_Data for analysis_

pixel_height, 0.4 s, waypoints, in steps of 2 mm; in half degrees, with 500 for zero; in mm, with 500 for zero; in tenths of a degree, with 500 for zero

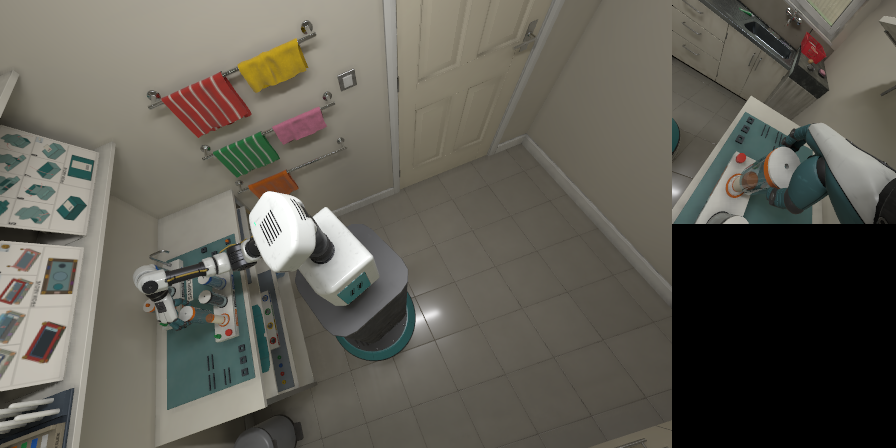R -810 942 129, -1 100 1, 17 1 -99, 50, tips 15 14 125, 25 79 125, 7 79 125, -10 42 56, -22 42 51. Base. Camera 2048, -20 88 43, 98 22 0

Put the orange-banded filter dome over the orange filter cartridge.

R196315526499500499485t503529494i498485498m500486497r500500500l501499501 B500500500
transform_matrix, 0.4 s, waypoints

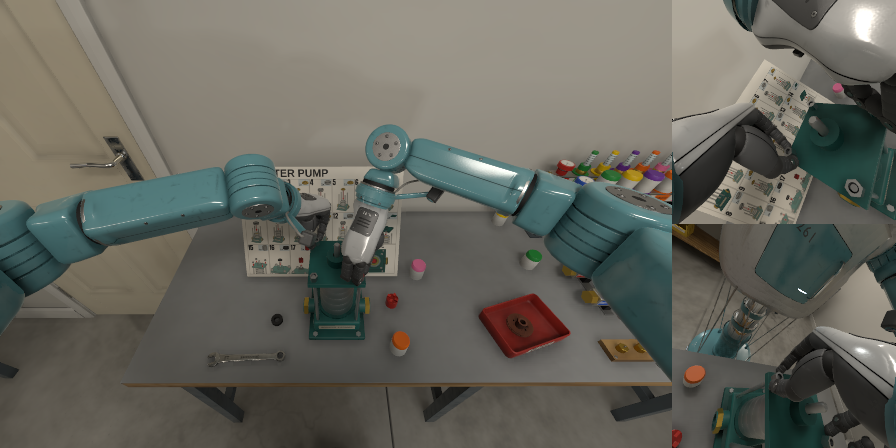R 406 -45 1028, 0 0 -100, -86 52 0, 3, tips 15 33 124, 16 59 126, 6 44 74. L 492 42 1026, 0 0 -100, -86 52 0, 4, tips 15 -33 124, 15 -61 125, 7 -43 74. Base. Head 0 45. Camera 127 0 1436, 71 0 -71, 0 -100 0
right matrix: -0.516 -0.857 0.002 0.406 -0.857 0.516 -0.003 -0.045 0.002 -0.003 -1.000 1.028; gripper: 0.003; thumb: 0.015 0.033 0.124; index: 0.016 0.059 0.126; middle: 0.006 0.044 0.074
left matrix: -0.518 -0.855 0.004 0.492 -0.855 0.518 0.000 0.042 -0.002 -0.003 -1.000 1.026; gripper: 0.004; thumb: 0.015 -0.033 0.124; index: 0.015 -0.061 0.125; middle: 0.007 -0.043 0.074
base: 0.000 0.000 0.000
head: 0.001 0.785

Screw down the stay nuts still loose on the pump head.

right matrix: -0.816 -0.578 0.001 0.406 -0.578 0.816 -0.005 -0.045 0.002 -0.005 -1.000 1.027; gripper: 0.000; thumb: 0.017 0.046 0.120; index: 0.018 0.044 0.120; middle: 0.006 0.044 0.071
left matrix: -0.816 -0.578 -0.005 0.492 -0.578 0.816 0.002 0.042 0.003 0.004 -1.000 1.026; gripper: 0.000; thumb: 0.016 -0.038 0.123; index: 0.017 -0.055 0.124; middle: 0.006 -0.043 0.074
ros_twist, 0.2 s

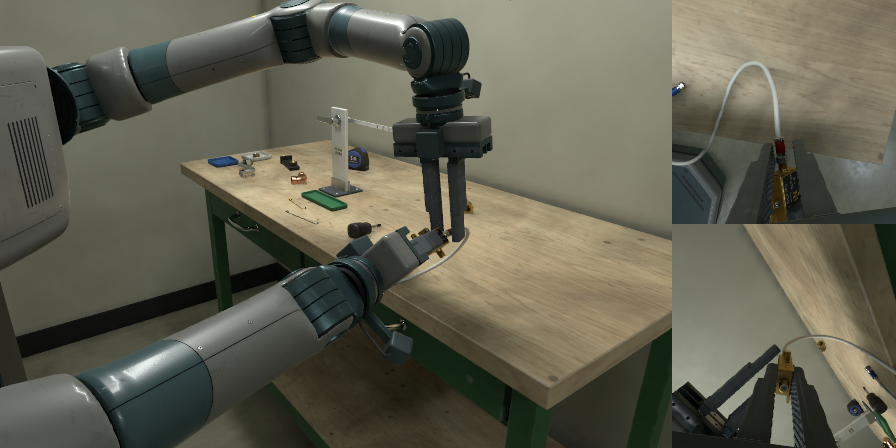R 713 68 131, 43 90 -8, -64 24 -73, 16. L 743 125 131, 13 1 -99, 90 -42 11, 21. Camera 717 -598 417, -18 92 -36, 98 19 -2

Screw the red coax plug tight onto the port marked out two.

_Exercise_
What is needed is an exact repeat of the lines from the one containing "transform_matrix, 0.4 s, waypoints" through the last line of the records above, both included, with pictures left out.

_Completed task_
transform_matrix, 0.4 s, waypoints

R 406 -45 1028, 0 0 -100, -86 52 0, 3, tips 15 33 124, 16 59 126, 6 44 74. L 492 42 1026, 0 0 -100, -86 52 0, 4, tips 15 -33 124, 15 -61 125, 7 -43 74. Base. Head 0 45. Camera 127 0 1436, 71 0 -71, 0 -100 0
right matrix: -0.516 -0.857 0.002 0.406 -0.857 0.516 -0.003 -0.045 0.002 -0.003 -1.000 1.028; gripper: 0.003; thumb: 0.015 0.033 0.124; index: 0.016 0.059 0.126; middle: 0.006 0.044 0.074
left matrix: -0.518 -0.855 0.004 0.492 -0.855 0.518 0.000 0.042 -0.002 -0.003 -1.000 1.026; gripper: 0.004; thumb: 0.015 -0.033 0.124; index: 0.015 -0.061 0.125; middle: 0.007 -0.043 0.074
base: 0.000 0.000 0.000
head: 0.001 0.785

Screw down the stay nuts still loose on the pump head.

right matrix: -0.816 -0.578 0.001 0.406 -0.578 0.816 -0.005 -0.045 0.002 -0.005 -1.000 1.027; gripper: 0.000; thumb: 0.017 0.046 0.120; index: 0.018 0.044 0.120; middle: 0.006 0.044 0.071
left matrix: -0.816 -0.578 -0.005 0.492 -0.578 0.816 0.002 0.042 0.003 0.004 -1.000 1.026; gripper: 0.000; thumb: 0.016 -0.038 0.123; index: 0.017 -0.055 0.124; middle: 0.006 -0.043 0.074
ros_twist, 0.2 s

R 713 68 131, 43 90 -8, -64 24 -73, 16. L 743 125 131, 13 1 -99, 90 -42 11, 21. Camera 717 -598 417, -18 92 -36, 98 19 -2

Screw the red coax plug tight onto the port marked out two.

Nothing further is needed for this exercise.